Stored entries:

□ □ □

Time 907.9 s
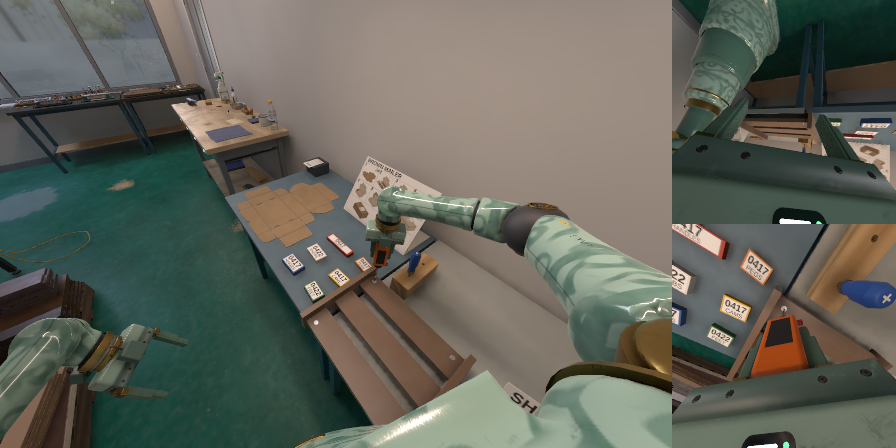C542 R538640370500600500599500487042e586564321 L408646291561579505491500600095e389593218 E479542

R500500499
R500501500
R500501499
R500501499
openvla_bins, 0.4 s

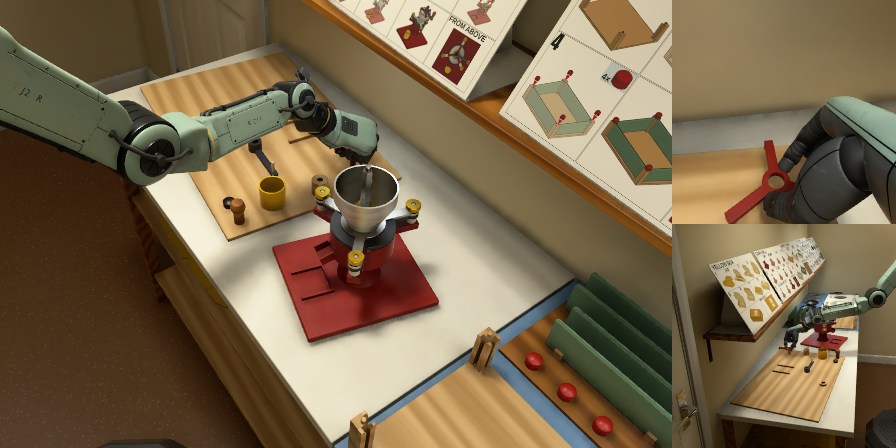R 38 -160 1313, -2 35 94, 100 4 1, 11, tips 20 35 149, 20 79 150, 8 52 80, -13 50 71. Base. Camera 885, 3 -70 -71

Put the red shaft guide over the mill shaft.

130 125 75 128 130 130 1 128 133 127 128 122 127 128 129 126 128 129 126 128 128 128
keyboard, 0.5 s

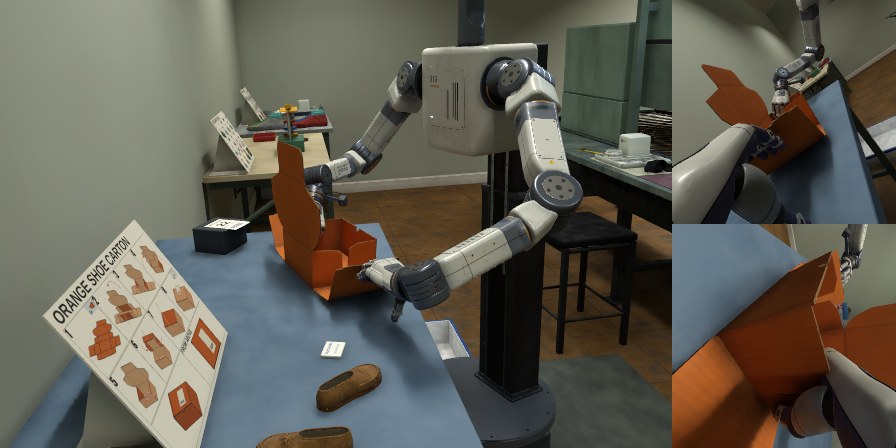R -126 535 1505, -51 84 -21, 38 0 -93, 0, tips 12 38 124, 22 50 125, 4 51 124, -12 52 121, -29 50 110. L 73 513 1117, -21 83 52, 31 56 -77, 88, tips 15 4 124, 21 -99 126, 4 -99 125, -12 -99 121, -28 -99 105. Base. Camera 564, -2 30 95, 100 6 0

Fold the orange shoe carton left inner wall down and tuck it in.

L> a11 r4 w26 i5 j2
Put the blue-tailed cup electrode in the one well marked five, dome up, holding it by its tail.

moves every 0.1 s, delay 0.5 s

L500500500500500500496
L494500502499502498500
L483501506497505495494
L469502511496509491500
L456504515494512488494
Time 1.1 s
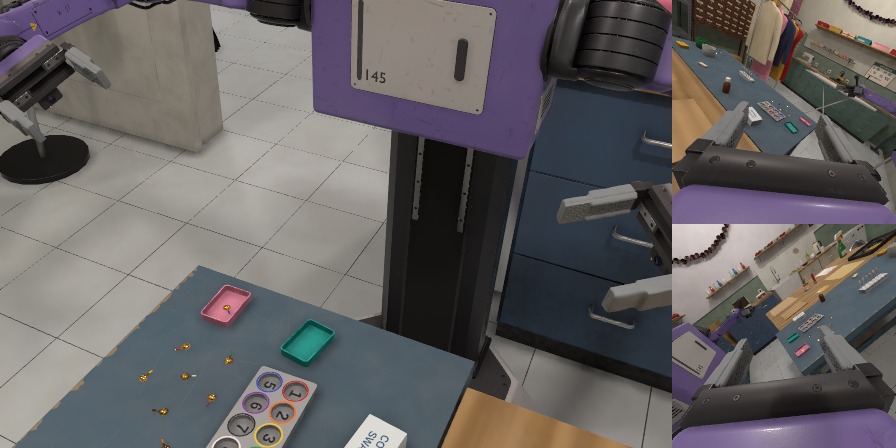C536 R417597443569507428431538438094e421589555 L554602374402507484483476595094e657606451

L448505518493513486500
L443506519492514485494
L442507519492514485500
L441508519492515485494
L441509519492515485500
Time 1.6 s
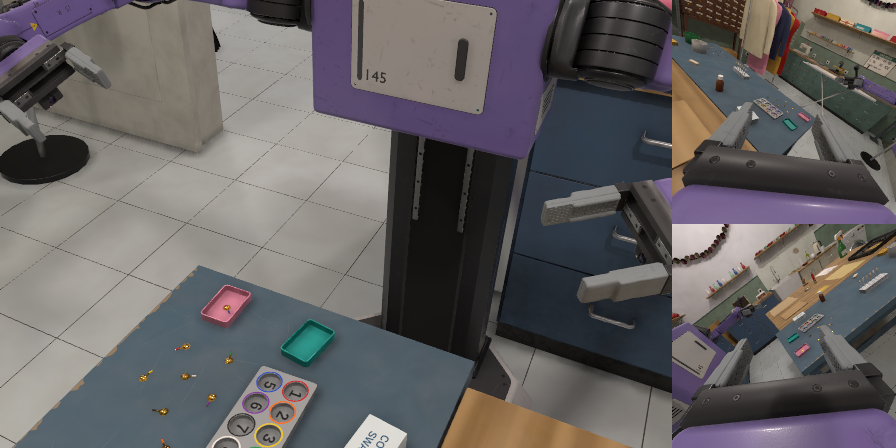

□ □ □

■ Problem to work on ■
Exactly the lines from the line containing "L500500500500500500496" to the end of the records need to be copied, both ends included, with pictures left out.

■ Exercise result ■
L500500500500500500496
L494500502499502498500
L483501506497505495494
L469502511496509491500
L456504515494512488494
Time 1.1 s
C536 R417597443569507428431538438094e421589555 L554602374402507484483476595094e657606451

L448505518493513486500
L443506519492514485494
L442507519492514485500
L441508519492515485494
L441509519492515485500
Time 1.6 s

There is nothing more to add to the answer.